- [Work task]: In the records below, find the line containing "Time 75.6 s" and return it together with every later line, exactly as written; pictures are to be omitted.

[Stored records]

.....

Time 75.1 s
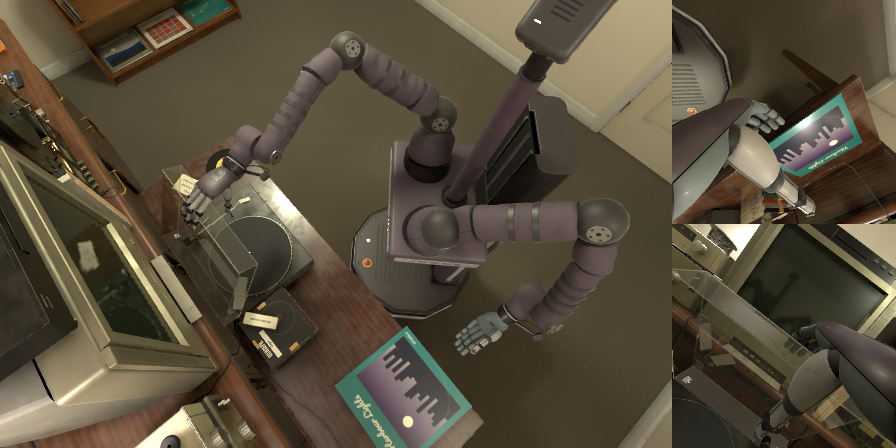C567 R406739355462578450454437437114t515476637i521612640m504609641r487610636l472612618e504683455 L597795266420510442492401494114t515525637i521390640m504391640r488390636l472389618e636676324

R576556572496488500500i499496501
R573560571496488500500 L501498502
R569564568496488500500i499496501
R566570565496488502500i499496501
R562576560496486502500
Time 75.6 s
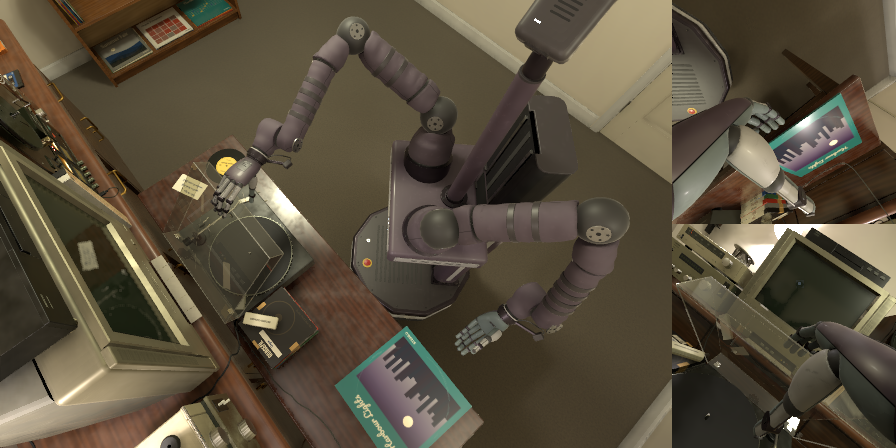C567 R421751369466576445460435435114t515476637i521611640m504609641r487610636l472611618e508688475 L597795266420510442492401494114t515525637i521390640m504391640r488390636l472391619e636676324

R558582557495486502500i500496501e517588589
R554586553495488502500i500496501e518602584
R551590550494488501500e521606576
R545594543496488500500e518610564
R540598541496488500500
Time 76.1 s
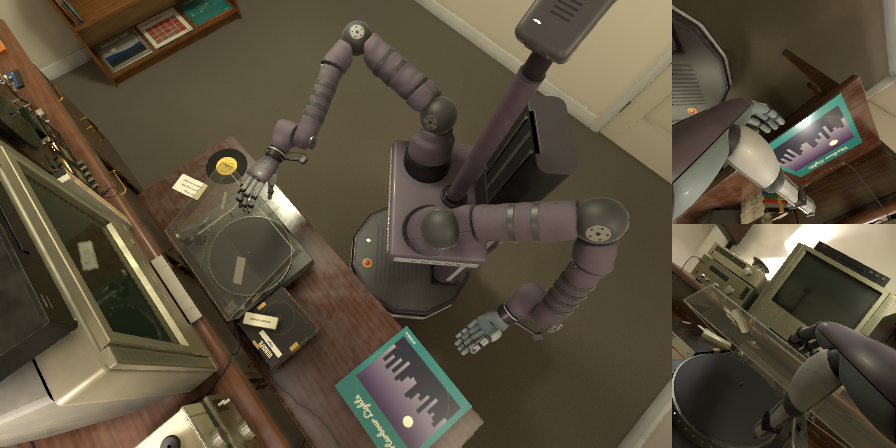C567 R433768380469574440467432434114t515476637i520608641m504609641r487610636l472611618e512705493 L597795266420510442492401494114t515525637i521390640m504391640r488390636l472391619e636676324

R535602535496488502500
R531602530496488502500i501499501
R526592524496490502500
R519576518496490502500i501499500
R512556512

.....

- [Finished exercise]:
Time 75.6 s
C567 R421751369466576445460435435114t515476637i521611640m504609641r487610636l472611618e508688475 L597795266420510442492401494114t515525637i521390640m504391640r488390636l472391619e636676324

R558582557495486502500i500496501e517588589
R554586553495488502500i500496501e518602584
R551590550494488501500e521606576
R545594543496488500500e518610564
R540598541496488500500
Time 76.1 s
C567 R433768380469574440467432434114t515476637i520608641m504609641r487610636l472611618e512705493 L597795266420510442492401494114t515525637i521390640m504391640r488390636l472391619e636676324

R535602535496488502500
R531602530496488502500i501499501
R526592524496490502500
R519576518496490502500i501499500
R512556512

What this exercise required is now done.